Basic principles of economic justice.
In addition, Wide and Steele need to internalize the three principles of economic justice that guide the above institutions:
·      Participative Justicehow one makes “input” to the economic process in order to make a living. It requires equal opportunity in gaining access to private property in productive assets as well as equality of opportunity to engage in productive work. The principle of participation does not guarantee equal results, but requires that every person be guaranteed by society’s institutions the removal of unjust barriers so that every person is empowered to make a productive contribution to the economy, both through one’s labor (as a worker) and through one’s productive capital (as an owner). Thus, this “equal opportunity” principle rejects monopolies, special privileges, and other exclusionary social barriers to economic self-reliance.

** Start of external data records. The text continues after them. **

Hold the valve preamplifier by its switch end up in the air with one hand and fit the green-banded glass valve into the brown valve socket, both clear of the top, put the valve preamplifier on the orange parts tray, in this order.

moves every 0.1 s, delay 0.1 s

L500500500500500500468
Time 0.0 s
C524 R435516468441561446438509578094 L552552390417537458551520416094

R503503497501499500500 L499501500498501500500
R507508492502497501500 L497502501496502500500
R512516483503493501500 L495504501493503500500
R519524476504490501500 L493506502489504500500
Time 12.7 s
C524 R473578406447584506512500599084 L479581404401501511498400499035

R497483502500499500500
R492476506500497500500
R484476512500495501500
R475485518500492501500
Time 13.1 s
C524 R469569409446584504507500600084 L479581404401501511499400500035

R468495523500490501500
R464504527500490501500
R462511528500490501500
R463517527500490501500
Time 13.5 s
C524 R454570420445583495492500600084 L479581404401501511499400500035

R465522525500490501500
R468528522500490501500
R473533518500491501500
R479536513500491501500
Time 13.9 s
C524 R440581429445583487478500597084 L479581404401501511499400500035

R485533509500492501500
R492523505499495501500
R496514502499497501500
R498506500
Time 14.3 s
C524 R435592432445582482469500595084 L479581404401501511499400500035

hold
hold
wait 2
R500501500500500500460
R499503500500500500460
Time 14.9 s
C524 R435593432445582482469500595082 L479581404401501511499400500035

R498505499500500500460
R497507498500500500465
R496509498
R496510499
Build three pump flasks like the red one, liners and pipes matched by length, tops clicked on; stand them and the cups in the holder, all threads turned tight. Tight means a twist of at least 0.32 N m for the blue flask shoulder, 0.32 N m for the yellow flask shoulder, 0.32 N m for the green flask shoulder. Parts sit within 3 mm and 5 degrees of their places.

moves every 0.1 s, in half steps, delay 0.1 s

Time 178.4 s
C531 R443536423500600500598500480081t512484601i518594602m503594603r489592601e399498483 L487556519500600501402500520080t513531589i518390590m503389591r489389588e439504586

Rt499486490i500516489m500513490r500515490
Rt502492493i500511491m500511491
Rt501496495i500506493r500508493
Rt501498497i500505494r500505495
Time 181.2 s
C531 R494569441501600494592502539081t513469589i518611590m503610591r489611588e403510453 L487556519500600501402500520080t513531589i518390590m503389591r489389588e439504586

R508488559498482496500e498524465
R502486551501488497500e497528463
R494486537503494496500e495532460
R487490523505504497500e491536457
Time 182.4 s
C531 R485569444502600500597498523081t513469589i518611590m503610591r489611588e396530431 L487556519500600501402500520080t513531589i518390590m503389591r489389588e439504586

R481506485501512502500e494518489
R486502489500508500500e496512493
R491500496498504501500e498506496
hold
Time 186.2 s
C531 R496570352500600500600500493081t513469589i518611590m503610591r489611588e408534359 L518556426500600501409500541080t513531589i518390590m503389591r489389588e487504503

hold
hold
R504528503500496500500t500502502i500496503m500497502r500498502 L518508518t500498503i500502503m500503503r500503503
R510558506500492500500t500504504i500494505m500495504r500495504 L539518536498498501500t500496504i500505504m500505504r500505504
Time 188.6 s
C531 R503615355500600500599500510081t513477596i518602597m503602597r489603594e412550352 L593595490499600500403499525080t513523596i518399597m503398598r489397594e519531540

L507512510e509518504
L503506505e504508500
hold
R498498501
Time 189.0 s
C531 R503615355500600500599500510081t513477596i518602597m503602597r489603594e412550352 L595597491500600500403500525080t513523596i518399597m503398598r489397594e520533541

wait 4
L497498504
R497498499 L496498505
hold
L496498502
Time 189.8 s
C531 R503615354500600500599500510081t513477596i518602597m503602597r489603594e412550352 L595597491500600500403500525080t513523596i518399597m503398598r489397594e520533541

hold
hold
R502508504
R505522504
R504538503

·      Distributive Justicethe “output” or “out-take” rights of an economic system matched to each person’s labor and productive capital inputs. Through the distributional features of private property within a free, non-monopolistic, and open marketplace, distributive justice becomes automatically linked to participative justice, and incomes become linked to productive contributions.  The principle of distributive justice involves the sanctity of private property and contracts. It turns to the free and open marketplace, not government, as the most objective and democratic means for determining the just price, the just wage, and the just profit.
·      Social Justicethe “feedback and corrective” principle that detects distortions of the input and/or out-take principles and guides the corrections needed to restore a just and balanced economic order for all.  Unjust barriers to participation violate this principle by monopolies or by some using their property to harm or exploit others.  Social justice does not replace individual justice or charity, but makes the exercise of individual justice and charity possible.  Strict adherence to the precepts of the natural law and the principles of reason as understood within the Aristotelian-Thomist framework characterizes true social justice.
These institutions and principles when integrated as the Just Third Way and applied in Capital Homesteading offer a way to “universalize” the principles underpinning the limited applicability of the ESOP and extend the benefits of expanded capital ownership to every child, woman, and man on Earth.  Thus, by —
·      Securing the right to private property and defining the rights of private property in ways that best meet the needs of individuals, groups, and the common good as a whole,
·      Creating money in ways that create new capital owners instead of concentrating ownership,
·      Using the banking system to finance private sector growth instead of government,
·      Handling monetary resources in a manner consistent with sound business and morals, and
·      Restricting the State to its proper role of keeping order and maintaining a “level playing field” by removing unjust barriers to participation,
the Just Third Way offers a better alternative for the future of humanity than divisive and pointless attacks based on misunderstandings and half-truths on the one hand, or the monopolization of economic power on the other.
Common sense would therefore suggest that CESJ is correct in this matter, not Wide and Steele.